In August 2010, independent MP and lord mayor of Sydney Clover Moore introduced the Adoption Amendment (Same Sex Couples) Bill as a private member's bill, which, among other things, had the purpose of giving same-sex couples the right to adopt as a couple instead of as individuals. Both O'Farrell and Premier Kristina Keneally allowed a conscience vote on the bill. O'Farrell supported the reforms: "I support this measure today ... for the sake of children but also because I don't believe our society should exclude because of gender, sexuality, faith, background or some other factor, people who have a contribution they can make... That's not the free and confident society I seek." The bill was passed by the Legislative Assembly 46 votes to 44.

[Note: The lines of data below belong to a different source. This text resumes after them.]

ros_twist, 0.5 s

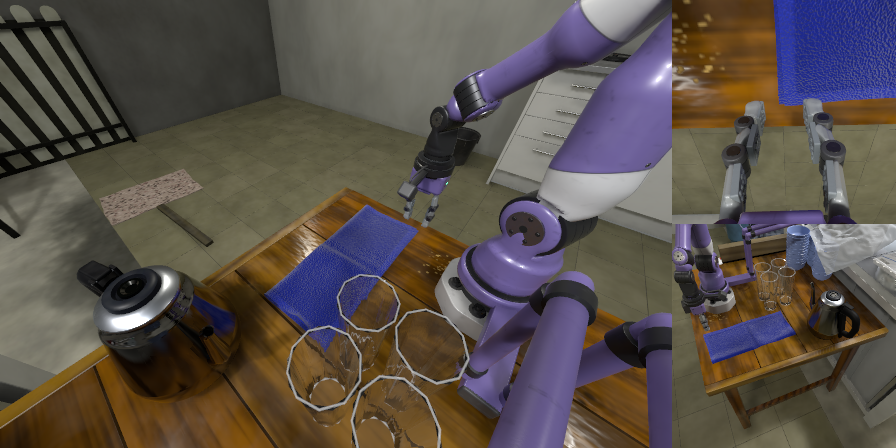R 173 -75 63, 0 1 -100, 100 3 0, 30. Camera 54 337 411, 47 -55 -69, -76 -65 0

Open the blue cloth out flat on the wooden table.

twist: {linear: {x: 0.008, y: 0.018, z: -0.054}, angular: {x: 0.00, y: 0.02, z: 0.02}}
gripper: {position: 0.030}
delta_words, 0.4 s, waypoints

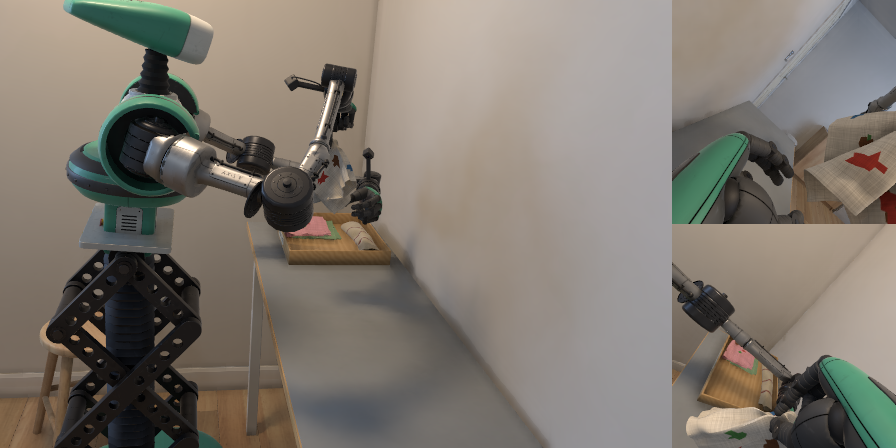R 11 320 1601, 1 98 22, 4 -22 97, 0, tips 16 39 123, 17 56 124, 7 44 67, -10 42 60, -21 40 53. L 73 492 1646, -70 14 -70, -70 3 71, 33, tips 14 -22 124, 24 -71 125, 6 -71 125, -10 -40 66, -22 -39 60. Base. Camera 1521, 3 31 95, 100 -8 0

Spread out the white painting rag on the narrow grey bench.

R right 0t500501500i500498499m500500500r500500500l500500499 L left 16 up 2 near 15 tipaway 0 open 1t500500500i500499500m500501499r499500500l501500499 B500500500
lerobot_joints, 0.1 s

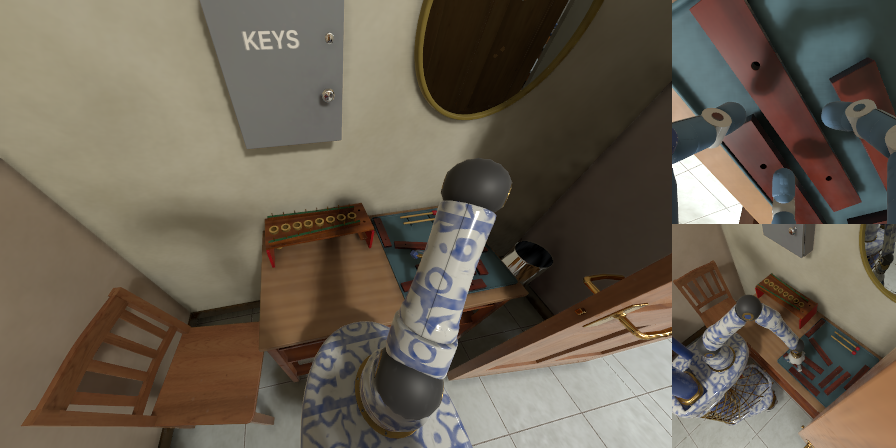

In late 2010, following the government announcement of the sale of NSW's electricity assets, O'Farrell called for a judicial inquiry into the matter. After rejecting a judicial inquiry, Premier Kristina Keneally shut down or "prorogued" Parliament early to try to stop a parliamentary inquiry announced by O'Farrell. O'Farrell maintained pressure on the issue over the Christmas/New Year period arguing the public had a right to know whether fair price had been achieved, why eight directors had resigned over the sale and what impact the sale would have on power bills. On 6 January, Keneally bowed to pressure and agreed to attend an inquiry she had earlier called "unconstitutional".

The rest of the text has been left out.